Silencio, por favor

Cuando deseamos alejarnos del mundanal ruido evocamos la posibilidad de refugiarnos en una isla desierta o en un rincón oculto del monte. Se trata esta de una necesidad cada vez más acuciante, porque el nivel de decibelios en nuestras ciudades está aumentando hasta niveles tan insospechados como perjudiciales.

La Organización Mundial de la Salud ha fijado el umbral de tolerancia de ruido en 65 dB, algo así como un aspirador, una radio despertador y un televisor con el volumen alto funcionando al mismo tiempo. La contaminación acústica no tiene freno. El tráfico, las industrias, las taladradoras, los aires acondicionados, los altavoces, los motores y todo tipo de máquinas en general suman sus sonoridades produciendo un murmullo permanente que nos descentra la cabeza y nos impide sentirnos relajados. A ello podemos unirles las malas prácticas domésticas, los vecinos ruidosos, los portazos, los electrodomésticos a todo tren y un sinfín de vicios cotidianos que, entre todos, deberíamos tratar de mitigar.

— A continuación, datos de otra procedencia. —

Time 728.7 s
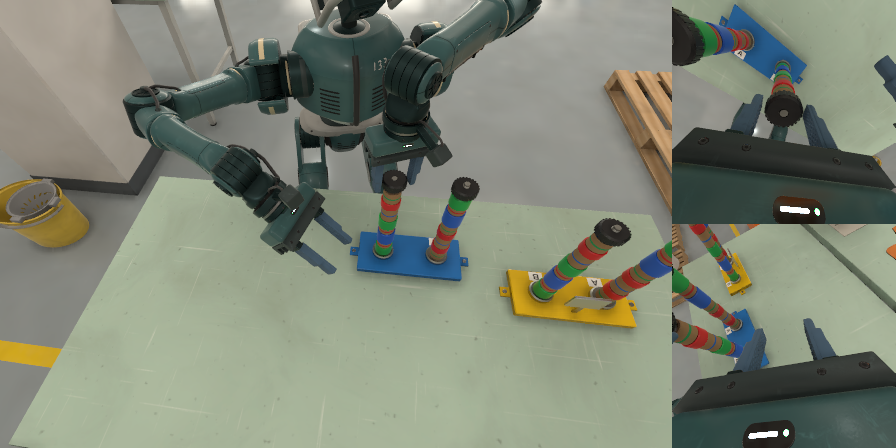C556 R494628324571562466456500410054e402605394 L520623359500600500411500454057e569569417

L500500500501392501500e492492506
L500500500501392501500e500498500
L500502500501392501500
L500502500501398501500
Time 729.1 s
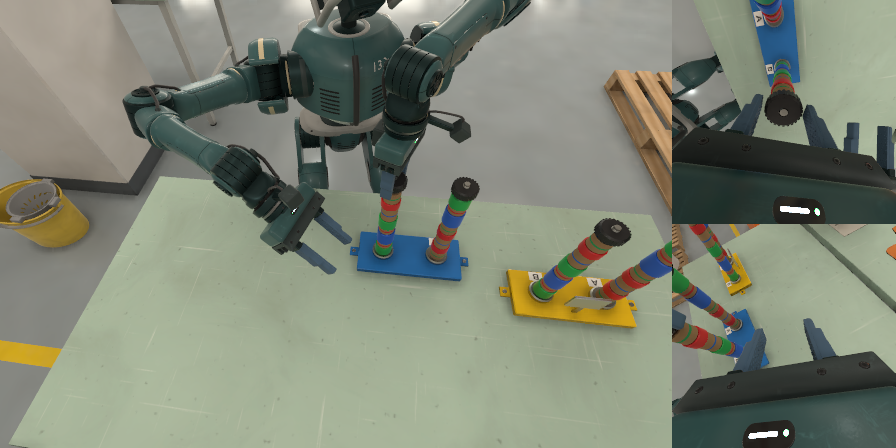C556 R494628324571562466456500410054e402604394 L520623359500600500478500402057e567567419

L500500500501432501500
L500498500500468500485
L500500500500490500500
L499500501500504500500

Dormir a pierna suelta, rendir más, sentirnos descansados, contentos, oír mejor y potenciar nuestro sistema inmunológico serían algunas de las consecuencias inmediatas que obtendríamos al reducir el ruido en nuestro entorno. El silencio, además, transmite paz interior, sosiega, repele los pensamientos tóxicos y nos revitaliza.

Desde luego, existe un talento personal para adaptarse mejor o peor a la presencia molesta de sonidos. Las experiencias subjetivas y nuestra capacidad de abstracción determinan el blindaje personal ante el ruido externo. Existen individuos que pueden aislarse mentalmente y concentrarse en escenarios auditivos desquiciantes, y otros que se despistan en cuanto escuchan el simple aleteo de una mosca. Podemos potenciar nuestra capacidad de concentración frente a las interferencias acústicas con tesón y trabajo. En cualquier caso, existen reacciones totalmente inevitables: aunque hayamos desarrollado nuestra capacidad de aislamiento ante las llantinas permanentes del bebé vecino, seremos incapaces de mantenernos impasibles si es nuestro hijo quien llora. Y es que, está claro, hay estímulos emocionales inmediatos para cada uno de nosotros.

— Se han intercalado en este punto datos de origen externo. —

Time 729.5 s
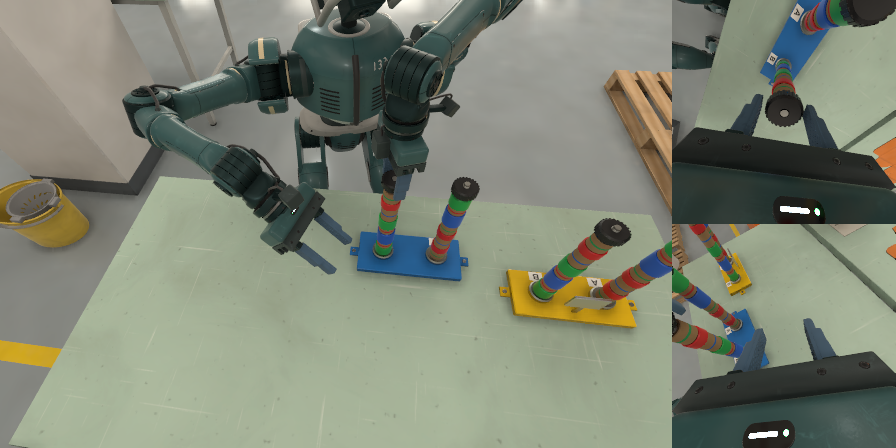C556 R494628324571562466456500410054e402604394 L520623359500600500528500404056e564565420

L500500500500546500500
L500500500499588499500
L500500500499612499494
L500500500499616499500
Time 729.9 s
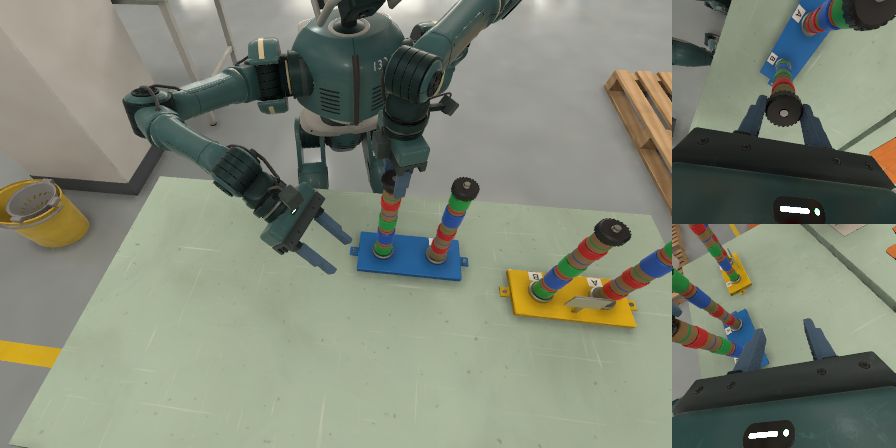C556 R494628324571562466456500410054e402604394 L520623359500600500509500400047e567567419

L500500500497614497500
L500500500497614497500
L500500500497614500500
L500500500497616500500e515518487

Sea como sea, debemos hacer algo: reconquistemos el silencio. Esforcémonos por crear escenarios acústicos neutros. Enseñemos a nuestros pequeños a mimarlos y, entre otras muchas ventajas, todos nos escucharemos más. Así, nos relacionaremos mejor con los demás y con nuestro mundo interior.

Porque esa isla desierta con la que soñamos no está en realidad tan lejos: puede estar incluso dentro de nosotros… cuando el ruido no lo impide.